Allez hop.
Après l’avoir dégustée chez Tata Féfile, sous la neige, il fallait que je m’attèle à la confection du vraie bonne pogne. Oui oui, le pain de Pâques qu’on fait toute l’année le long du Vercors.
Alors hop, au turf dès hier soir, vu qu’il faut une nuit de montée de pâte. Je découvre avec une répugnance délicieuse à quel point cette pâte est collante. Dingue! La pâte à brioche n’a qu’à aller se rhabiller. Ce pâton est l’ancêtre du post-it, du délire…
Bref, j’en suis venu à bout malgré sa résistance, il ne sera pas dit que je cèderai devant l’adversité!
Ensuite, juste après le boulot, je m’y remets, la pâte est devenue civilisée, avec une belle élasticité et se pétrit benoîtement, sans même offrir la moindre petite patouille. Alors je ne la ménage pas, la forme, la troue et la remet au repos.
Ha, la recette…
La Pogne à Tata Féfile
- 500g de farine, de la normale rien de spécial
- 175g de sucre
- 100g de beurre, fondu le beurre
- 1/2 cube de levure de boulanger, fraîche
- 1/2 verre de lait tiède, pour diluer la levure
- 3 oeufs et encore un jaune
- de la fleur d’oranger, si on veut être puriste. La meilleur fleur d’oranger est la libanaise, c’est une merveille dans les cafés blancs, alors dans la pogne, c’est un délice. On peut aussi mettre de l’eau de rose ou un autre arôme léger et floral, à votre goût.
La procédure est simple.
La veille
- oeufs (les trois, pas le jaune) + beurre fondu + sucre + farine + lait (avec la levure diluée) et la fleur d’oranger
- pétrir au moins dix minutes le machin. Attention, je ne sais si je vous l’ai dit, mais ça colle.
- laisser monter à température ambiante au moins toute la nuit
Le jour même
- Reprendre la pâte, la fustiger du regard et la pétrir en prenant soin d’aérer largement le tintouin.
- Former, c’est à dire faire un trou en gardant la texture et l’aspect lisse. Les plus peureux se contenterons de faire un gros boudin qu’il recolleront aux extrémités.
- Laisser gonfler 2h de plus
- Badigeonner au jaune d’œuf, celui qu’on avait pris la veille et qui en fait ne servait à rien.

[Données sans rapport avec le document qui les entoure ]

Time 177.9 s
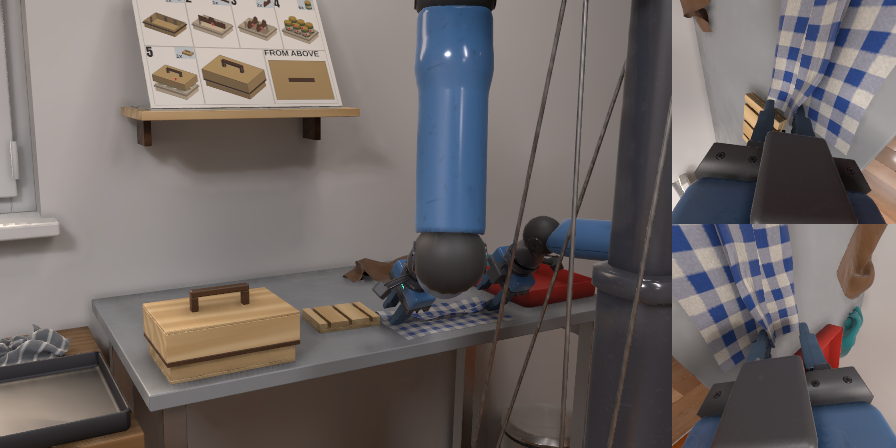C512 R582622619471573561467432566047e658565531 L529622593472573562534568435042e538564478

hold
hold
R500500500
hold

- Au four déjà chaud pour une trentaine de minutes à 180°, thermostat 6, oui, 6×3=18. Ne pas oublier dans le four un récipient d’eau histoire que la croûte soit belle et craquante.
Ça se déguste pas trop chaud, tiède c’est bon, mais froid aussi. Si elle est vraiment bonne, elle supporte très bien de rassir un peu et d’être grillée le matin. Avec de la confiture de groseilles.